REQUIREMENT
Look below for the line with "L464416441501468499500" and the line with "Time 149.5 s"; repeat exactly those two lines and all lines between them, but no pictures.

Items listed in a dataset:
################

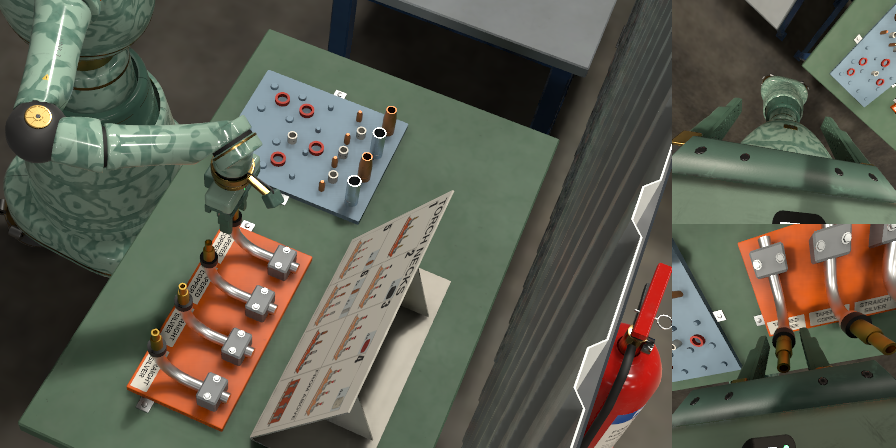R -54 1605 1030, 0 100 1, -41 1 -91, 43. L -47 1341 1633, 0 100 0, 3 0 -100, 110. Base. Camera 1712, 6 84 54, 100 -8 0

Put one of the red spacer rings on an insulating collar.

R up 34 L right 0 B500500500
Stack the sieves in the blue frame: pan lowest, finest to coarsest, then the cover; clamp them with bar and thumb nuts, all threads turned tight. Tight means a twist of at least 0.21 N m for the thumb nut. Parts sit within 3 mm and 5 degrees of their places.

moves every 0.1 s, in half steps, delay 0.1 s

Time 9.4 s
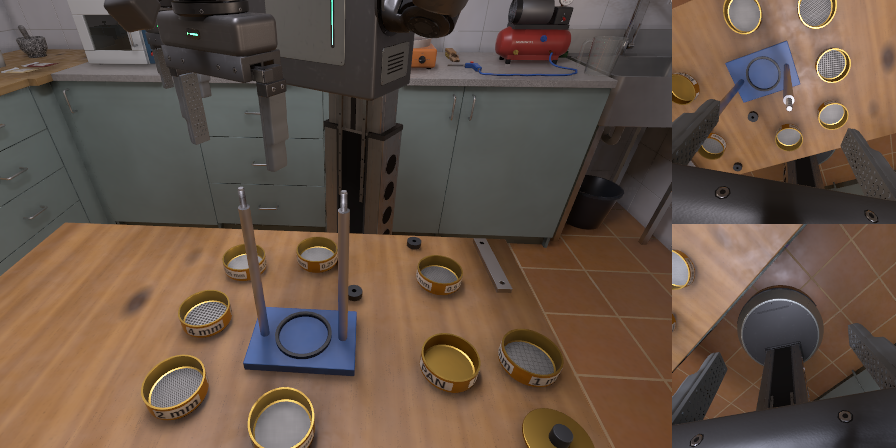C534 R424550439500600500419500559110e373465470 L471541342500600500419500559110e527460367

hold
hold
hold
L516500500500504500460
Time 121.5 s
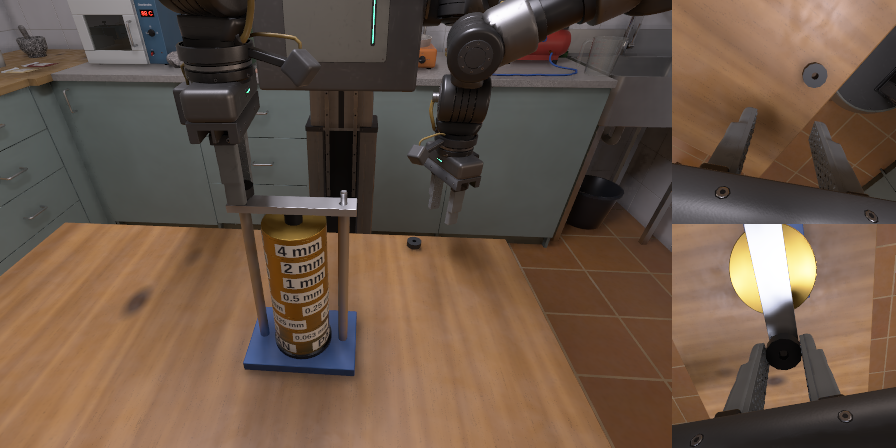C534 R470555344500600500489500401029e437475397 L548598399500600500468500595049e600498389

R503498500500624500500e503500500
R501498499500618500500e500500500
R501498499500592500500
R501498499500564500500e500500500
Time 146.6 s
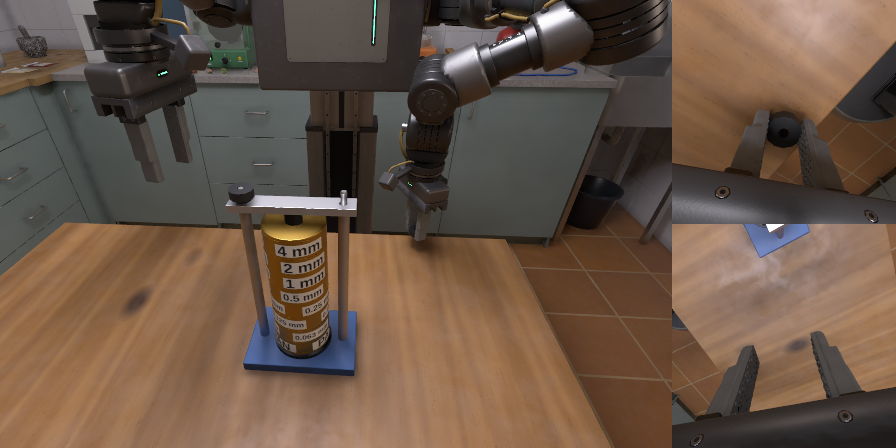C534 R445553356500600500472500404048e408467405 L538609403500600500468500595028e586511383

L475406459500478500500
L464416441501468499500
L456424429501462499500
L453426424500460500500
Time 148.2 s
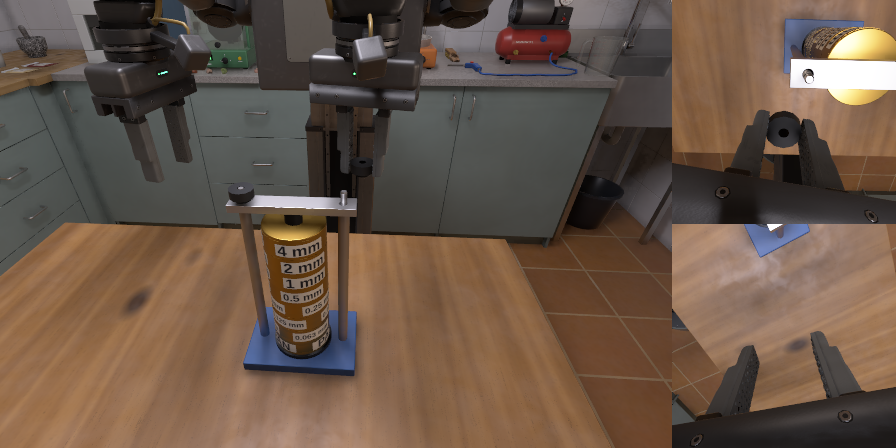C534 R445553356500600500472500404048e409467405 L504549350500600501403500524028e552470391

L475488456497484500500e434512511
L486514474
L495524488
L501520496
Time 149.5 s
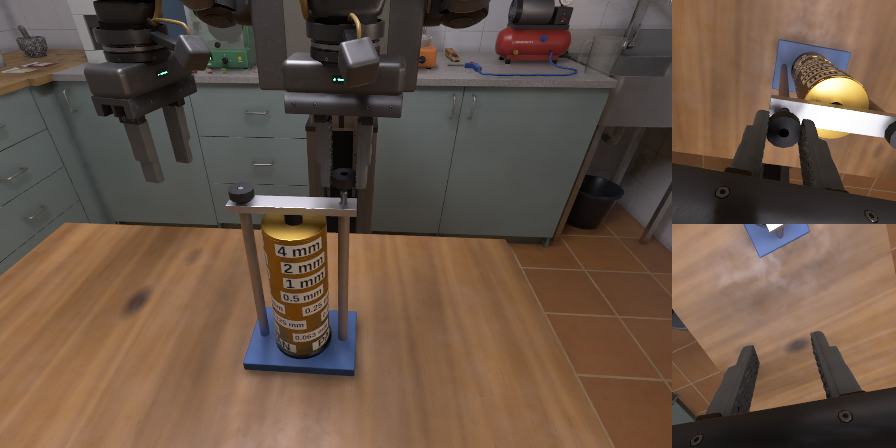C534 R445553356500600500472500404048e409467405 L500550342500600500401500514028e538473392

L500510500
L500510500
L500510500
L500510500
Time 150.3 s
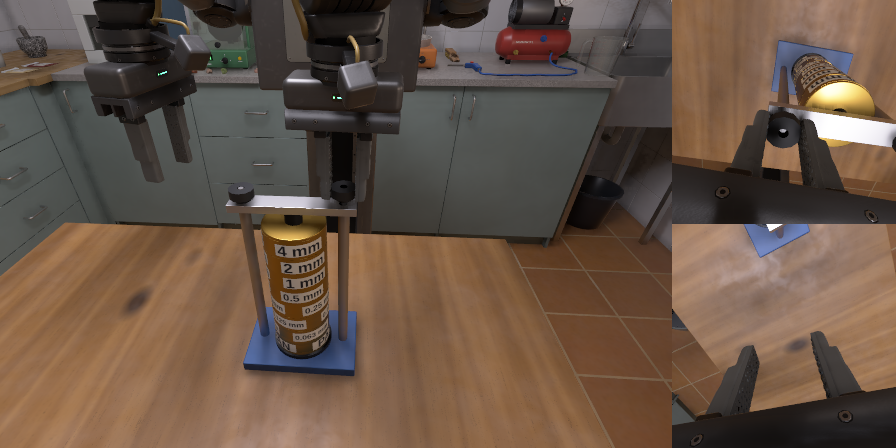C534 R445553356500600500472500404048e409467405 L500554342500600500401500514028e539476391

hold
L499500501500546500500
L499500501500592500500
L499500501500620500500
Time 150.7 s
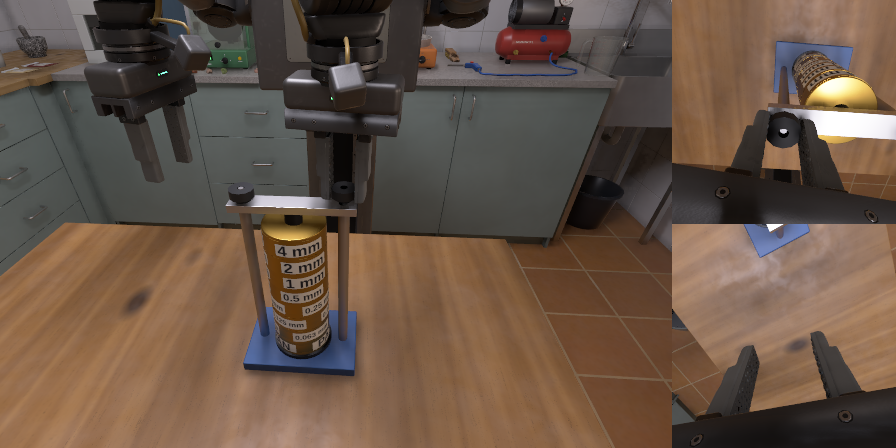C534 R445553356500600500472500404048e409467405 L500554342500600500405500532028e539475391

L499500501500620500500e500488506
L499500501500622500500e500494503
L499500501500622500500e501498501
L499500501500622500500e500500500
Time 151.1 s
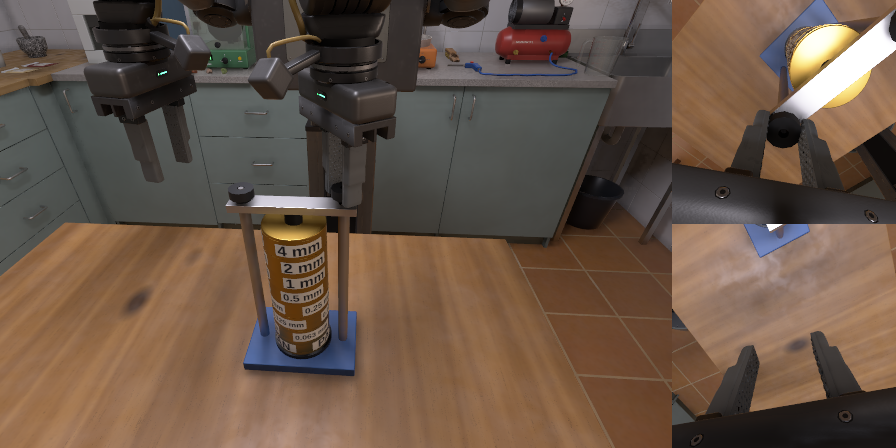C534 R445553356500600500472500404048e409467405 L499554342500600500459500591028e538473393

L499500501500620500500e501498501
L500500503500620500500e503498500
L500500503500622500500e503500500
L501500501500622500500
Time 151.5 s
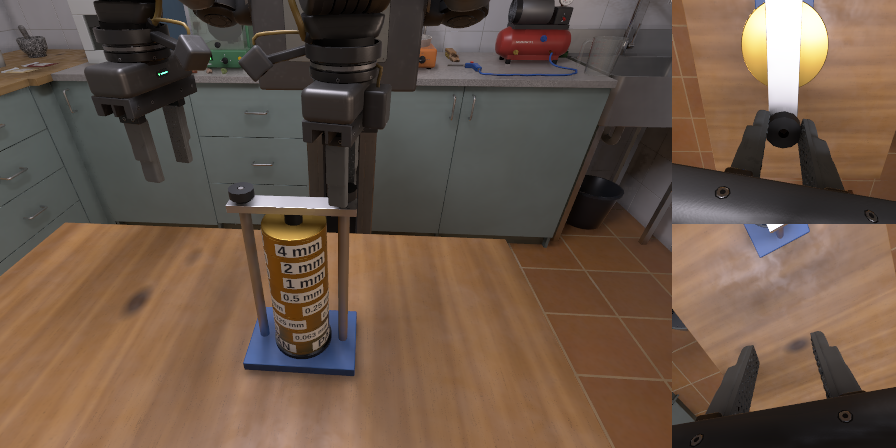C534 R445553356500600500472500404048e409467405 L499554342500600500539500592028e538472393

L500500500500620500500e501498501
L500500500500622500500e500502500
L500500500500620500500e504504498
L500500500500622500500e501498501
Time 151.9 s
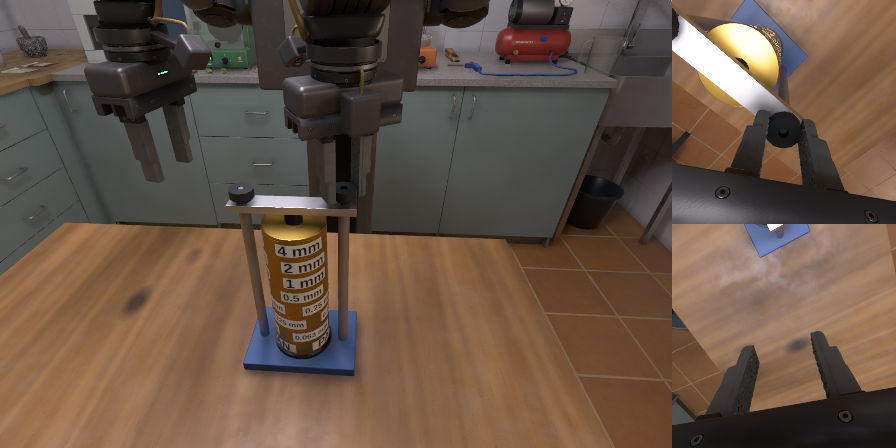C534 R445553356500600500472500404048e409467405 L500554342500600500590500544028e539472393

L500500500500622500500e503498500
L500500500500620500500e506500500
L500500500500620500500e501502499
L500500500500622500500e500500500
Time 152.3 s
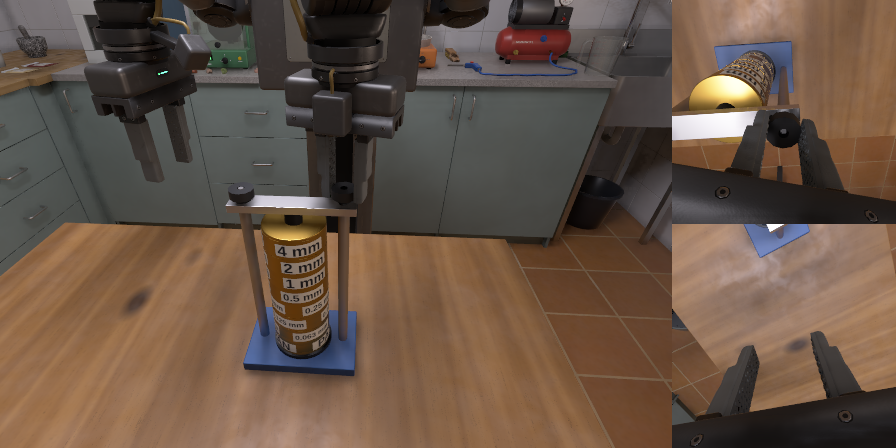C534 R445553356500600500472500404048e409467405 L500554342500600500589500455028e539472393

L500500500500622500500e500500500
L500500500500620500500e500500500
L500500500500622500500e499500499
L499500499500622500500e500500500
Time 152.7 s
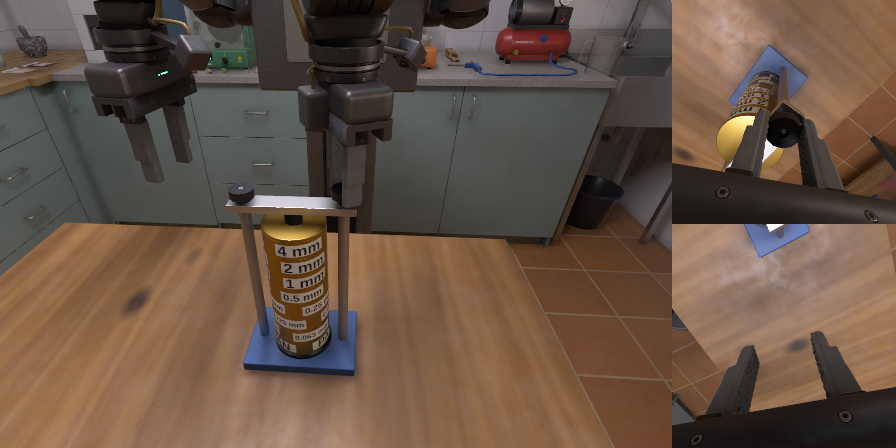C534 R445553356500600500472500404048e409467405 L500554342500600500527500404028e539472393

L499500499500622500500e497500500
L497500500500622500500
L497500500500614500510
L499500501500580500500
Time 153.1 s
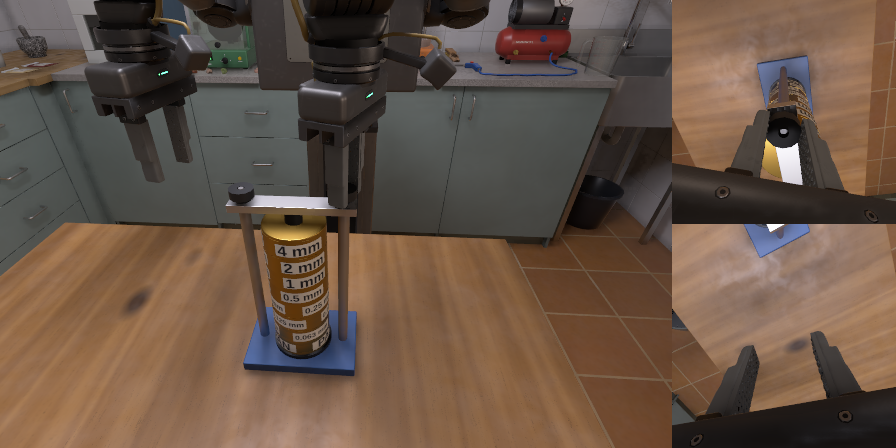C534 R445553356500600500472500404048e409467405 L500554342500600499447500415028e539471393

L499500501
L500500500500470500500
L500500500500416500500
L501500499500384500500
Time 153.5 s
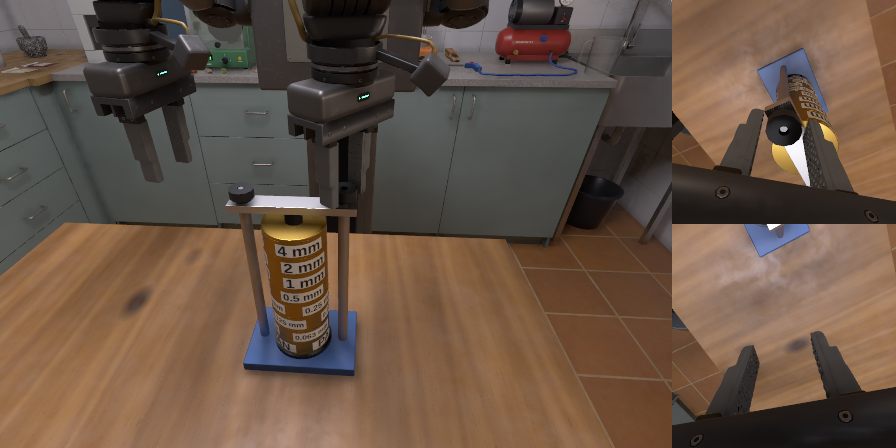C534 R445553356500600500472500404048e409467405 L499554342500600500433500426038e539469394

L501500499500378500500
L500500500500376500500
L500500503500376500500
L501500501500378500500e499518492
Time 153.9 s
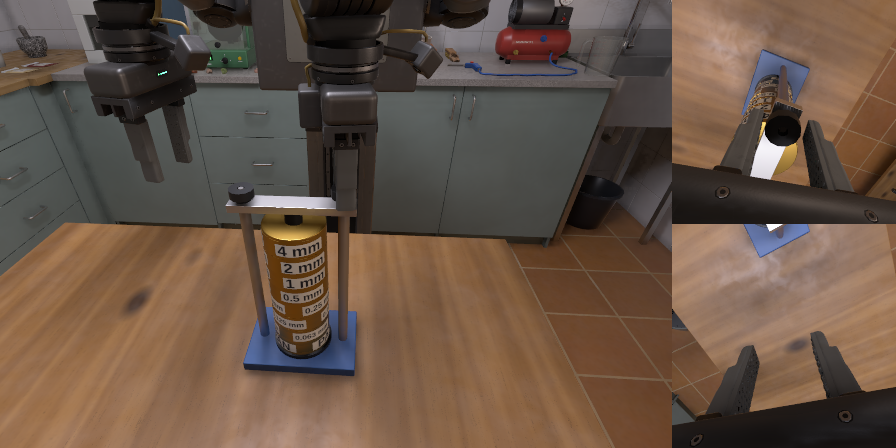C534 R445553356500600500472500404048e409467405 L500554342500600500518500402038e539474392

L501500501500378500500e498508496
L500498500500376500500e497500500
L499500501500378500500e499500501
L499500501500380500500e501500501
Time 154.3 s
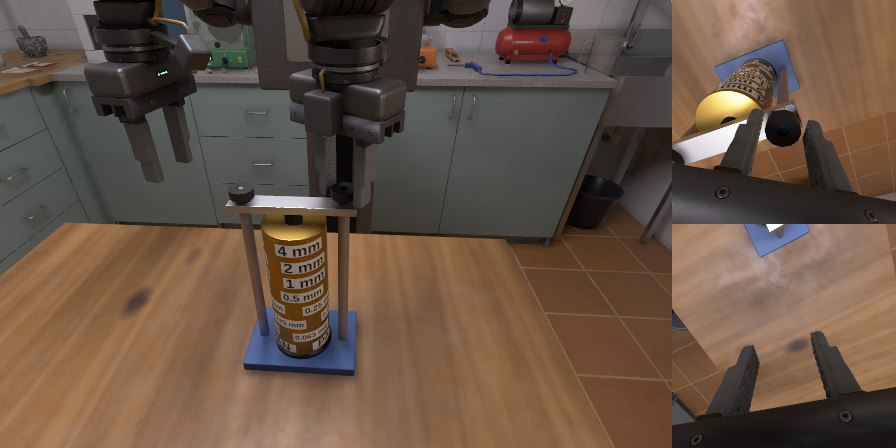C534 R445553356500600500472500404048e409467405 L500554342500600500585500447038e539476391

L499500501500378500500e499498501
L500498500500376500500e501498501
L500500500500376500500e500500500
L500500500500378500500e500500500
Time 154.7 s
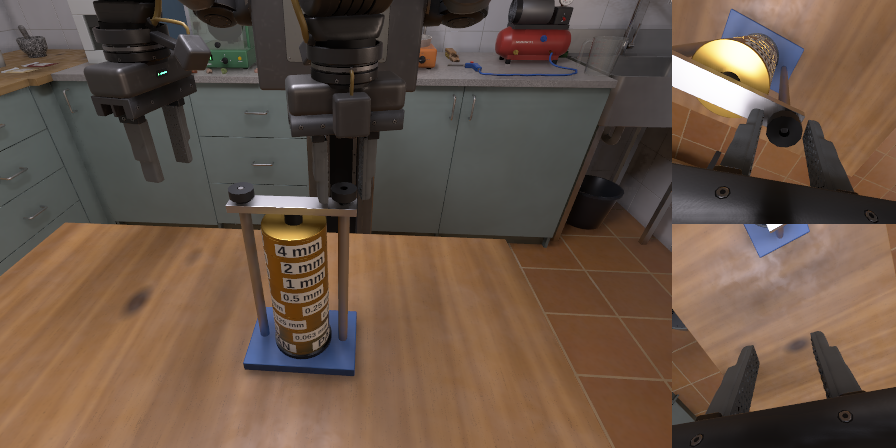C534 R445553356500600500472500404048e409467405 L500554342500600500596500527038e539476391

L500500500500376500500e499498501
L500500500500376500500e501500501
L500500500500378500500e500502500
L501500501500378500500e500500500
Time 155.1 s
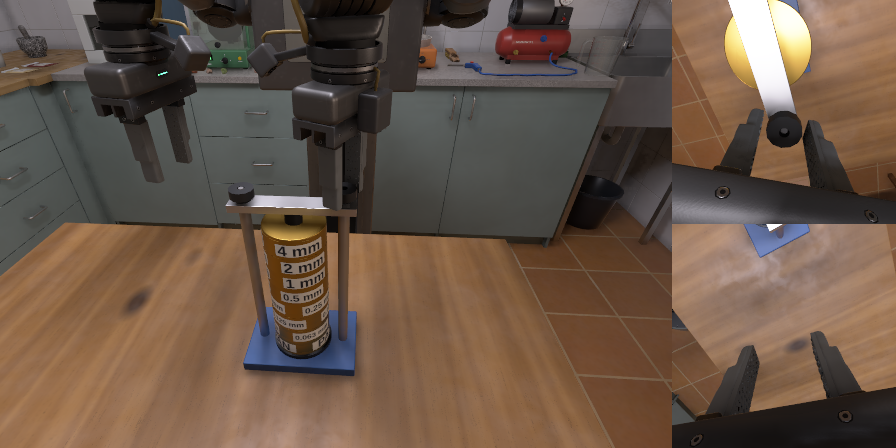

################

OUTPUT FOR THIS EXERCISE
L464416441501468499500
L456424429501462499500
L453426424500460500500
Time 148.2 s
C534 R445553356500600500472500404048e409467405 L504549350500600501403500524028e552470391

L475488456497484500500e434512511
L486514474
L495524488
L501520496
Time 149.5 s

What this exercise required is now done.